Prompt Categories Cluster for Weakly Supervised Semantic Segmentation

TL;DR

This work tackles weakly supervised semantic segmentation (WSSS) with image-level labels by addressing semantic ambiguity among similar classes and ViT-induced over-smoothing. It introduces Prompt Categories Clustering (PCC), a ViT-based framework that uses GPT-generated category clusters as learnable tokens, concatenated with patch tokens and refined by HV-BiLSTM; training relies on Top- pooling and multi-label cross-entropy, with CRF and DeepLabv2 used for final refinement. A key novelty is the self-refining prompt mechanism that derives coherent category clusters and a cluster-token integration that enables sharing information across related categories (e.g., animals). The approach yields state-of-the-art results on PASCAL VOC 2012, improving pseudo-label quality and segmentation accuracy, and demonstrates the practical benefit of language-informed clustering in visual scene understanding.

Abstract

Weakly Supervised Semantic Segmentation (WSSS), which leverages image-level labels, has garnered significant attention due to its cost-effectiveness. The previous methods mainly strengthen the inter-class differences to avoid class semantic ambiguity which may lead to erroneous activation. However, they overlook the positive function of some shared information between similar classes. Categories within the same cluster share some similar features. Allowing the model to recognize these features can further relieve the semantic ambiguity between these classes. To effectively identify and utilize this shared information, in this paper, we introduce a novel WSSS framework called Prompt Categories Clustering (PCC). Specifically, we explore the ability of Large Language Models (LLMs) to derive category clusters through prompts. These clusters effectively represent the intrinsic relationships between categories. By integrating this relational information into the training network, our model is able to better learn the hidden connections between categories.
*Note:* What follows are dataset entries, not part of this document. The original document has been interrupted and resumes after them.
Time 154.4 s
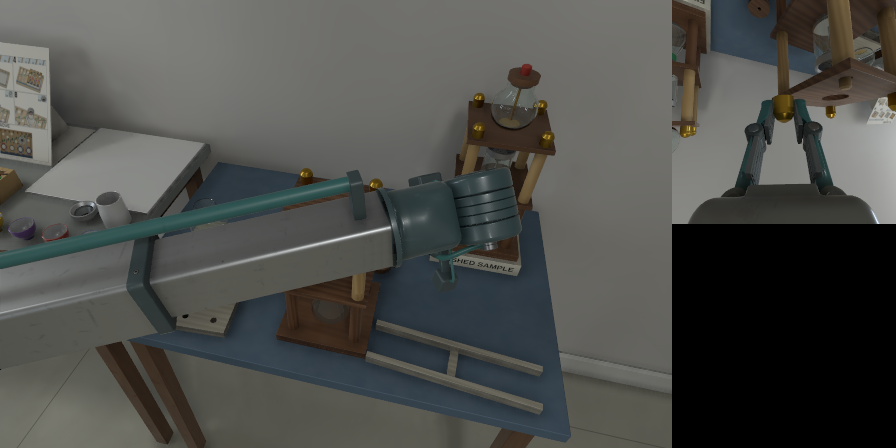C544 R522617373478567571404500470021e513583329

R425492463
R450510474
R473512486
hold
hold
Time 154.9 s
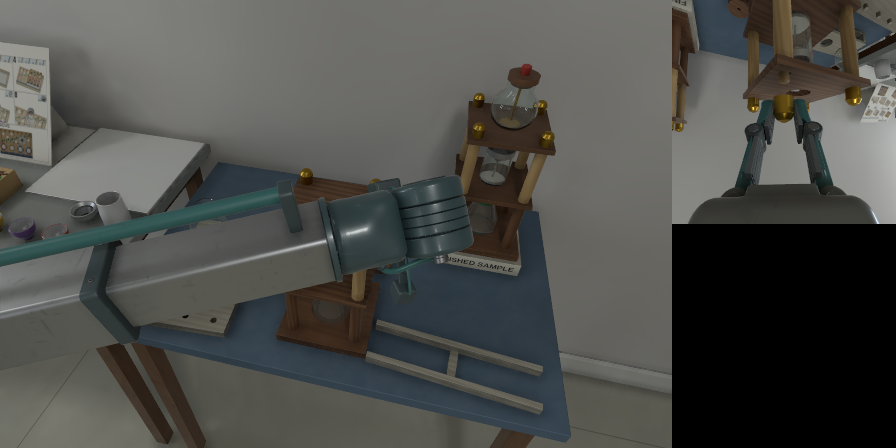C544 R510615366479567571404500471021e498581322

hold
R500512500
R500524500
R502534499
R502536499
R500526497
Experimental results demonstrate the effectiveness of our approach, showing its ability to enhance performance on the PASCAL VOC 2012 dataset and surpass existing state-of-the-art methods in WSSS.

Paper Structure

This paper contains 16 sections, 4 equations, 5 figures, 3 tables, 1 algorithm.

Figures (5)

  • Figure 1: (a) In tradtional ViT-based WSSS method, only the ViT tokens represent image patchs are used for classification. (b) In our PCC, we use GPT to judge the cluster category each image belongs to and generate cluster token that contains shared class information to enhance ViT patch tokens.
  • Figure 2: The overall framework of PCC is as follows: First, ViT is used to generate image patch tokens. A category list, covering all categories in the dataset, is processed by GPT to cluster these categories and determine which clusters the input image belongs to. In cluster vector, 1 indicates belonging to the cluster, 0 indicates not belonging, and then the cluster vector is multiplied by a learnable matrix to obtain a cluster token that contains cluster information. The cluster token is concatenated with the patch tokens and input into a HV-BiLSTM to generate refined tokens. Finally, refined tokens are passed through patch classifier to obtain patch predictions, and we perform top-k pooling on the predictions to obtain image predictions and conduct MCE loss with image GT label.
  • Figure 3: The proposed Prompt strategy.(a) is the refined prompt template; (b) is the initial prompt template; (c) is the samples of category clusters.
  • Figure 4: Visualization of segmentation results on the val set of PASCAL VOC.
  • Figure 5: The sample illustrates probabilities highlighted by pixel probabilities.